The Tree Clock Data Structure

12 Oct 2022 - Umang Mathur, Assistant Professor, School of Computing

The Tree Clock Data Structure

Abstract

Many applications in distributed and concurrent computing crucially rely on logical timestamping. This involves assigning timestamps to different events in the execution of a system so that the ordering induced on the assigned timestamps is isomorphic to the underlying causal ordering on events in the execution. In other words, the timestamps of two events can be used to infer the causal ordering between them. The most popular data structure used in timestamping (i.e., assigning timestamps to all events) is the vector clock data structure, which stores an integer for each node/thread in a flat array. The two basic updates on vector clocks, namely join and copy, perform exactly k integer operations, where k is the number of threads/processes. In applications where timestamps need to be computed at every event, such vector clock updates can be a computational bottleneck, especially when k is large.

In this talk, I will describe tree clocks, a new data structure that replaces vector clocks for computing causal orderings in program executions. Joining and copying tree clocks takes time that is roughly proportional to the number of entries being modified, and hence the two operations do not suffer the a-priori Θ(k) cost per application. I will then discuss an optimality result in the context of an application of my interest, namely data race detection. In shared memory multi-threaded programs synchronising over locks, the happens-before (HB) partial order on events in an execution is a classic partial order used to infer the presence of data races dynamically. For computing the HB partial order, tree clocks are optimal, in the sense that no other data structure can lead to smaller asymptotic running time. Finally, for the practically inclined, I will present empirical evidence that this data structure can significantly speed up applications such as data race detection, and for the theoretically inclined, I will discuss some future extensions and applications.

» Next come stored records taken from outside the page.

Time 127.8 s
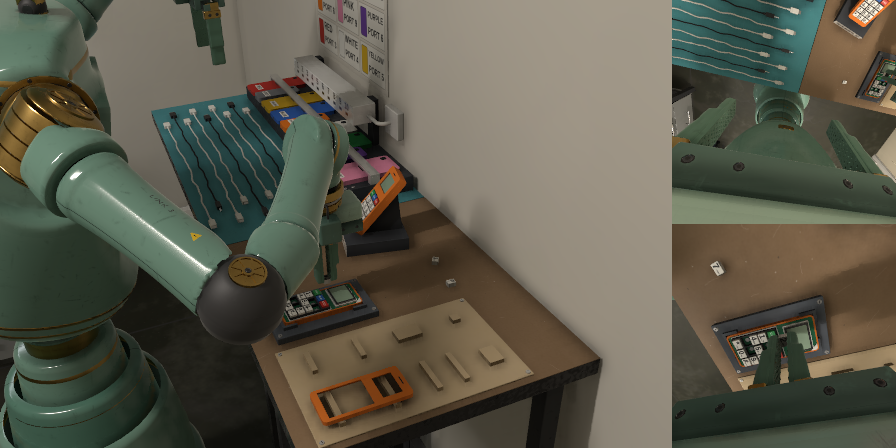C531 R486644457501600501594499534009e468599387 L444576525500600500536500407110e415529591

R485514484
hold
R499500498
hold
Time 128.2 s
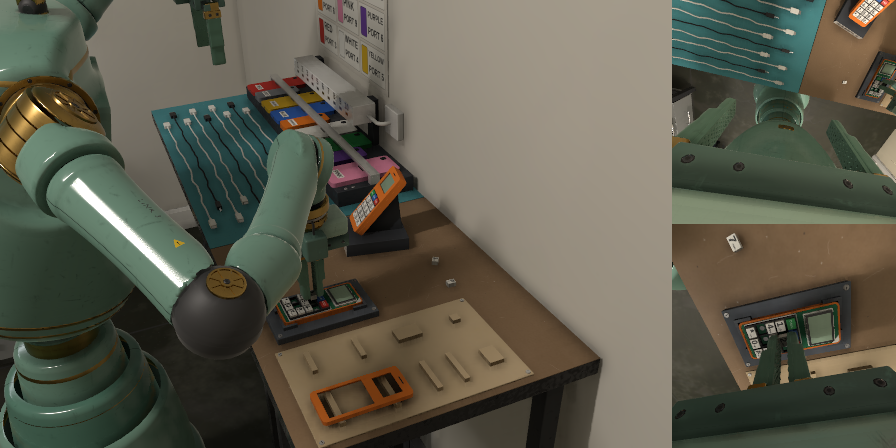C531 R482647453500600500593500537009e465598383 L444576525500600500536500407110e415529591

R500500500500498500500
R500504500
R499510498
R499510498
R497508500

This is joint work with Andreas Pavlogiannis and Hunkar Can Tunc from Aarhus University, and Mahesh Viswanathan from University of Illinois at Urbana Champaign, and won a best paper award at ASPLOS’22.

Biodata

Umang Mathur is an Assistant Professor at the National University of Singapore; he received his PhD from the University of Illinois at Urbana Champaign and was an NTT Research Fellow at the Simons Institute for the Theory of Computing at Berkeley. His research broadly centres on developing techniques inspired from formal methods and logic for answering design, analysis and implementation questions in programming languages, software engineering and systems. He was a recipient of a Google PhD Fellowship, an ACM SIGSOFT Distinguished Paper Award at ESEC/FSE’18. Best Paper Award at ASPLOS’22 and was invited as a Young Researcher at the 8th Heidelberg Laureate Forum.

Umang is nervous about this talk, especially given the previous excellent colloquium by Seth Gilbert that has implicitly set very high expectations.